Изменить стиль страницы

Потом подошел к самой толстой, сваленной на дорожке, присел на корточки перед разрезом и, с нежностью глядя на желтые, налитые смолой кольца, бормотал:

— Вот ты какая большая, да справились и с тобой, а? Увезли бы тебя в город, — а теперь останешься у своих, у хозяев, образа на тебя повесим, святой водой тебя ксендз окропит…

Пан Яцек слушал и едва заметно усмехался. Поговорив с Рохом, он взял скрипку подмышку и пошел межой к лесу. А Рох еще некоторое время сидел у Веронки и выслушивал новости.

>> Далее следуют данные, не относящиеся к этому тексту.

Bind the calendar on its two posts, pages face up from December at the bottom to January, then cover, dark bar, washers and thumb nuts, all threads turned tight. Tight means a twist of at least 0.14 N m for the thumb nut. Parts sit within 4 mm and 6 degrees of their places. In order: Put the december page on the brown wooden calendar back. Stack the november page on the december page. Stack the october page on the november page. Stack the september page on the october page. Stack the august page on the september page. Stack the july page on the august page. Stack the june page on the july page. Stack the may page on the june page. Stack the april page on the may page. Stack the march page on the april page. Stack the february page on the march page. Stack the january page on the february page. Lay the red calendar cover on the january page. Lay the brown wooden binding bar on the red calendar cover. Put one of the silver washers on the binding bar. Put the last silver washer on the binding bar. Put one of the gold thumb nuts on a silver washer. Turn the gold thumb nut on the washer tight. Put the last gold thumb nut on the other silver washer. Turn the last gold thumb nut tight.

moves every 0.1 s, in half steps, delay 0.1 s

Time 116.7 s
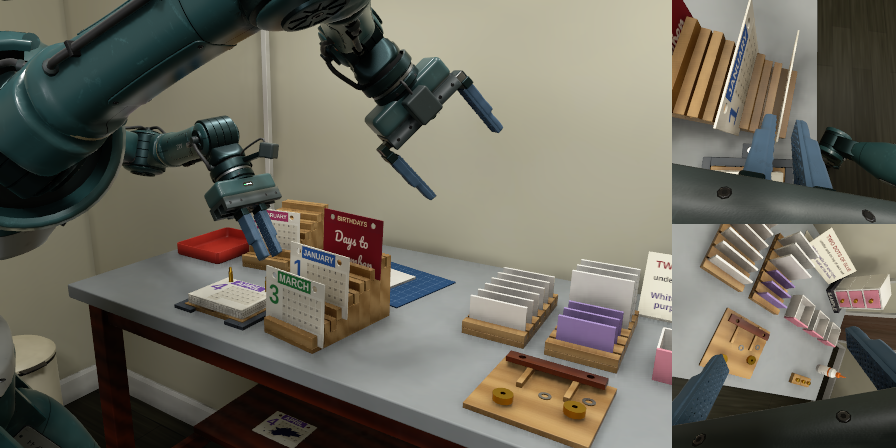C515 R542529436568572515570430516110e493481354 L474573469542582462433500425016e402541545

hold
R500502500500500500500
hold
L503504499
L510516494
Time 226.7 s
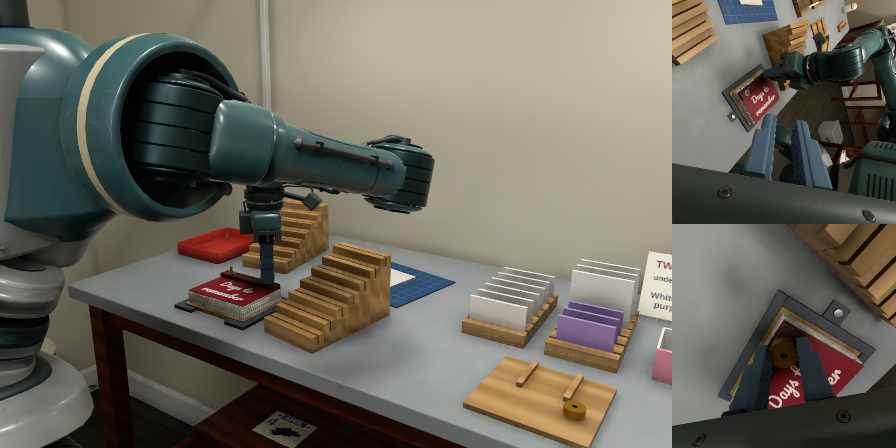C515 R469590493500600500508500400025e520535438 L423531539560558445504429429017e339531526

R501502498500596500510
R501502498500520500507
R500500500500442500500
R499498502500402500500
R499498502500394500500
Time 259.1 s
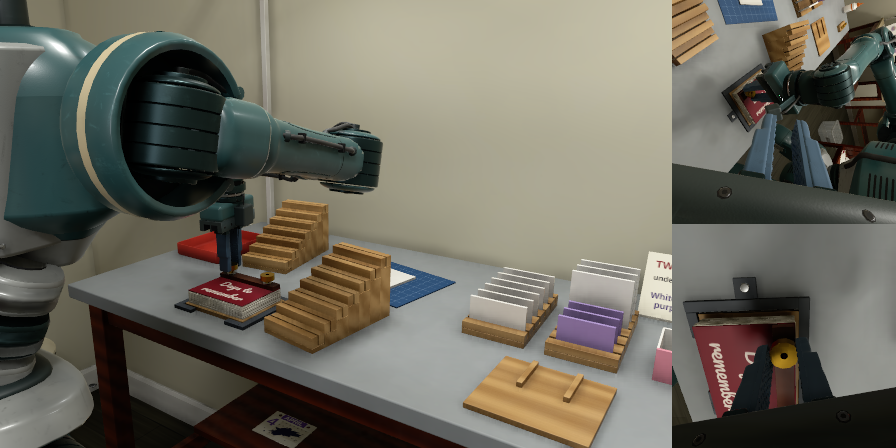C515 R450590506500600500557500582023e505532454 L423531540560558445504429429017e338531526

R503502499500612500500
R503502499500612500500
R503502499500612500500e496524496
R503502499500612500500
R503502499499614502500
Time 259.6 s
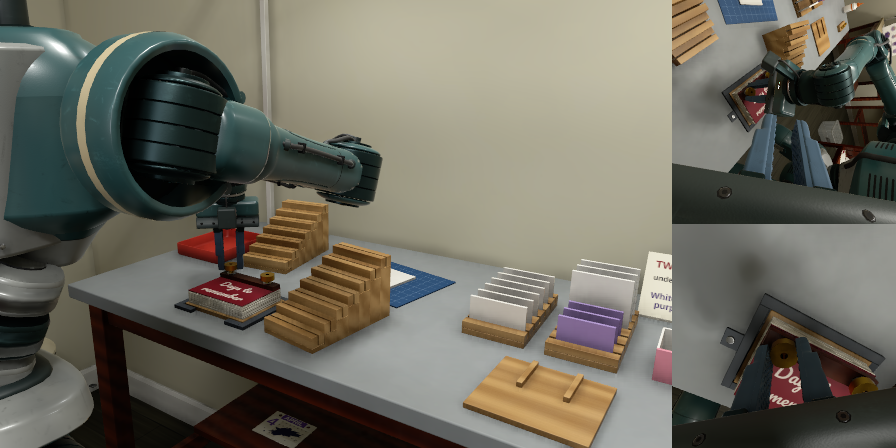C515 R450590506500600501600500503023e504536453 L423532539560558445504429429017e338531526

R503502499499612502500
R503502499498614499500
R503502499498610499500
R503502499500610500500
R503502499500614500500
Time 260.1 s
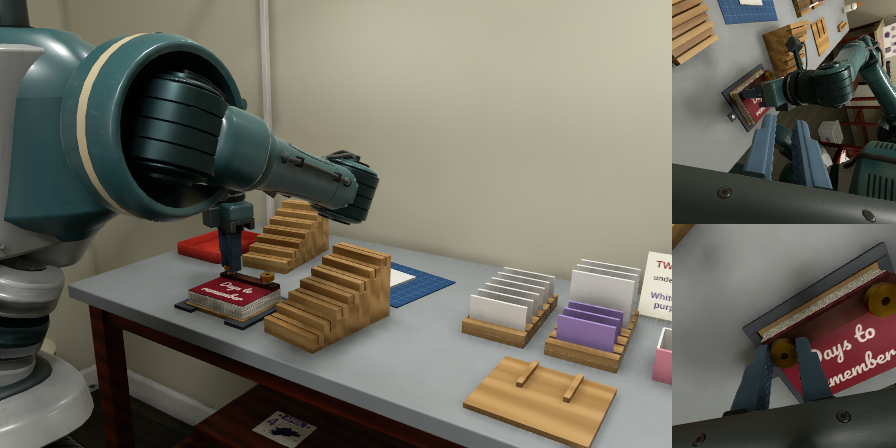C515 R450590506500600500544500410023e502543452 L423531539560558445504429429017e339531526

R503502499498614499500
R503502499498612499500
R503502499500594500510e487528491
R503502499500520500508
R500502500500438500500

Близился вечер, и жара спала, от лугов даже тянуло прохладой, да и с самого полудня дул ветер и молодая рожь на полях ходила волнами. Порой казалось — вот-вот это бурное море колосьев хлынет на межи и дороги и затопит их, но они только ударялись о землю желтыми гривами и подавались назад, как табун вставших на дыбы жеребцов. Ветер налетал со всех сторон и трепал их, забавляясь, и опять волновались нивы, полные желтых бугров, зеленых излучин, ржавых струй, шелеста и свиста. А над ними высоко в небе звенели жаворонки, порой пролетала стая ворон, то кружась в воздухе, то садясь отдыхать на деревьях. Солнце, уже багровое, клонилось все ниже к западу, и по полям и садам, метавшимся под ветром, как стада на привязи, медленно разливался алый свет догорающего дня.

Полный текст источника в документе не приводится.